Оннода-бабу не питал особой любви к музыке, но, не имея возможности показывать это открыто, он выработал особые методы самозащиты.
Стоило кому-нибудь попросить Окхоя спеть, как Оннода-бабу говорил:
— Ну как вам не совестно, нельзя же так мучить человека только потому, что он умеет петь.
Но такое заявление в свою очередь наталкивалось на скромный протест Окхоя:
— Что вы, Оннода-бабу, не беспокойтесь, пожалуйста, еще неизвестно, кто кого терзает.
Затем обязательно вступался кто-либо из искренних любителей музыки и, наконец, упрашивал Окхоя исполнить что-нибудь, дабы разрешить спор.
Однажды еще днем все небо затянуло свинцовыми тучами. Дождь лил не переставая и после наступления темноты.
Окхою невольно пришлось задержаться, и Хемнолини попросила его спеть. Она села за фисгармонию, а Окхой, настроив скрипку, запел на хиндустани:
Лети, нежный ветерок,
Будь моим посланцем,
Скажи, что не могу уснуть
Без вести о любимой.
Не все слова песни были понятны слушателям, да это и не обязательно: когда сердца полны любовью и бьются лишь от встречи до разлуки, достаточно и легкого намека, чтобы понять друг друга.
Общее настроение песни было ясно: тучи роняли слезы, кричали павлины, и страданиям влюбленных не было конца.
В словах этой песни Окхой стремился выразить свои затаенные чувства, но ими воспользовались двое других. Погружаясь в волны мелодии, их сердца бились в унисон; в целом мире для них не существовало больше ничего тусклого, незначительного, — все вокруг стало прекрасным. Как будто любовь, какой пылали когда-либо человеческие сердца, была теперь поделена только между ними двумя, заставляя сердца их трепетать безмерным счастьем и мукой, замирать в смятении и ожидании.
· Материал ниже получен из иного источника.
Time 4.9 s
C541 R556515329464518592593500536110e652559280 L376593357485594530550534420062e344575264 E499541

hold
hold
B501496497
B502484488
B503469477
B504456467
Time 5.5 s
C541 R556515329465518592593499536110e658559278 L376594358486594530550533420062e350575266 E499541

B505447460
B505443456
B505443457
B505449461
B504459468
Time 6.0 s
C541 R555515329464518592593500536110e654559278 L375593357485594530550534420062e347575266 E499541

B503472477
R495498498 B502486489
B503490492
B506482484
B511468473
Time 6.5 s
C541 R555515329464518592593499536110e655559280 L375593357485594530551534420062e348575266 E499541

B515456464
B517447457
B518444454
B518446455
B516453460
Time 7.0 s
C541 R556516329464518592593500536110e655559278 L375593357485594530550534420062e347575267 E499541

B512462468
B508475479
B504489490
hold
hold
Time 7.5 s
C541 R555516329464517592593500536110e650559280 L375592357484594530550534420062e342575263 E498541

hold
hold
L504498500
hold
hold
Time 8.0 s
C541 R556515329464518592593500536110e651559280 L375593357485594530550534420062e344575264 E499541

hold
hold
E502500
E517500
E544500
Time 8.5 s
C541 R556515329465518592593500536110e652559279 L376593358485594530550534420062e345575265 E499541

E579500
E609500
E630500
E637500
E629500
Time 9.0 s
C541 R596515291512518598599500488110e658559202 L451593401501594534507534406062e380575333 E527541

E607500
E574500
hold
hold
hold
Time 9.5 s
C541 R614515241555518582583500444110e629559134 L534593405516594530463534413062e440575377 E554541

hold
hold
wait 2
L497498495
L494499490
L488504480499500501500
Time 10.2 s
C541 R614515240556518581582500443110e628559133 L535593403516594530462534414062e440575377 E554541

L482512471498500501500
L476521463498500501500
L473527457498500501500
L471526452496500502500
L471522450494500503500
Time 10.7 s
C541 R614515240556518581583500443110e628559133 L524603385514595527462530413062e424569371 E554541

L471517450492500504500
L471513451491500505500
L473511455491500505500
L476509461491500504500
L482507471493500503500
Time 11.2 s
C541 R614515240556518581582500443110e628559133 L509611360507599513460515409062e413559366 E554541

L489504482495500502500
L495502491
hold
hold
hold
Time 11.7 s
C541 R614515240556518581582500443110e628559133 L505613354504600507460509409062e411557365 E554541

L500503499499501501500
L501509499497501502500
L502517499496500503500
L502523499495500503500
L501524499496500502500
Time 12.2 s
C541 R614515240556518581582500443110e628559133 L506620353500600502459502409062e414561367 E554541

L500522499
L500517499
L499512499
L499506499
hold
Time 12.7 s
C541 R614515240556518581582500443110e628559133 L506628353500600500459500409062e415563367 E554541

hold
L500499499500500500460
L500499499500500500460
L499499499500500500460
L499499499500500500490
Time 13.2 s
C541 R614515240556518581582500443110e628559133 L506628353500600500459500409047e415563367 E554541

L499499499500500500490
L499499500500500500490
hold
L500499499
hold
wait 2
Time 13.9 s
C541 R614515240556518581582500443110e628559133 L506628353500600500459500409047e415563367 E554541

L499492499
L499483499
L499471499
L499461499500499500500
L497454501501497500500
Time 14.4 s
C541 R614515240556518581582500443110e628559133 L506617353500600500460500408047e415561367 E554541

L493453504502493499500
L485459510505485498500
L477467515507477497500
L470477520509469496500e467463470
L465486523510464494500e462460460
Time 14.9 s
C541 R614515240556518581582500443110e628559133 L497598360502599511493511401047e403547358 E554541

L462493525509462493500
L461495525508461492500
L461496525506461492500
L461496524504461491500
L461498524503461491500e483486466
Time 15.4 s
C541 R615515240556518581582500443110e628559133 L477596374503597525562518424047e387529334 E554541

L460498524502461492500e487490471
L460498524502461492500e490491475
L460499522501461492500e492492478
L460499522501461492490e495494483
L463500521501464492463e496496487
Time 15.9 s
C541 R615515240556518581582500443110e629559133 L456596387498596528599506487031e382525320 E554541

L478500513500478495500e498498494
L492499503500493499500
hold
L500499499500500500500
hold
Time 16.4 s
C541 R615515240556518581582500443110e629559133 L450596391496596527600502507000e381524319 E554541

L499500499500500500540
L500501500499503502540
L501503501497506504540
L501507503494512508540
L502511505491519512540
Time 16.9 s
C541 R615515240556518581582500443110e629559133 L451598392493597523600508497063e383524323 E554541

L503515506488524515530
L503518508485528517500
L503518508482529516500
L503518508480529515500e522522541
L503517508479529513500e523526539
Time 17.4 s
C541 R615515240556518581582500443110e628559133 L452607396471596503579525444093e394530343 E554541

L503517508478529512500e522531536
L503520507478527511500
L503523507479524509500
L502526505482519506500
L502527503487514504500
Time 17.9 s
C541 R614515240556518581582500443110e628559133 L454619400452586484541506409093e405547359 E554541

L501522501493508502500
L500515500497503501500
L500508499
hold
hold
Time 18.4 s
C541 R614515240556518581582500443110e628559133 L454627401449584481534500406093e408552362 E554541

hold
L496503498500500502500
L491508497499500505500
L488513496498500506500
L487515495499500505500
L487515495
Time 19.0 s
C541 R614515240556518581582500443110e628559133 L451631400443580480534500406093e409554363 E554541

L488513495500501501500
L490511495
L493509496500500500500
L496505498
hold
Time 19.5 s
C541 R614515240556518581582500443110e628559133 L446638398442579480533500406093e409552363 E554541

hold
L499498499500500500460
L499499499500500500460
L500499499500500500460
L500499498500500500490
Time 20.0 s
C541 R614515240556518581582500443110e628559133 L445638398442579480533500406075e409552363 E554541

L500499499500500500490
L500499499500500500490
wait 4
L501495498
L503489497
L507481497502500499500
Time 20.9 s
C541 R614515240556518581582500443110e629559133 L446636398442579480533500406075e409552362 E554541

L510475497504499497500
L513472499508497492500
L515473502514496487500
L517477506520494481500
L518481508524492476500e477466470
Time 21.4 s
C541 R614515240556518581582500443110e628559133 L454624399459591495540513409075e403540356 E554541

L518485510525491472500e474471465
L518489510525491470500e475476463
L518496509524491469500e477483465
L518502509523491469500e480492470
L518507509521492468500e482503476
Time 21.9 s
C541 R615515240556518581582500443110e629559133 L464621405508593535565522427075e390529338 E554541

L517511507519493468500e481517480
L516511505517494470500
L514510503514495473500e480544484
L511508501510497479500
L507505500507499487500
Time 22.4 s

В этот день так и не было ни просвета в тучах, ни перерыва в песнях.
Стоило Хемнолини попросить: «Пожалуйста, Окхой-бабу, еще одну песню!» — и тот с готовностью продолжал.
С каждой минутой мелодия нарастала, становилась все более проникновенной, — то в ней будто сверкала долго таившаяся молния, то металось полное страдания и тоски сердце.
Лишь поздно вечером ушел Окхой. В минуту прощания, весь под впечатлением музыки, Ромеш молча заглянул в глаза Хемнолини, и она ответила ему вспыхнувшим взглядом, в котором тоже все еще реяла тень песни.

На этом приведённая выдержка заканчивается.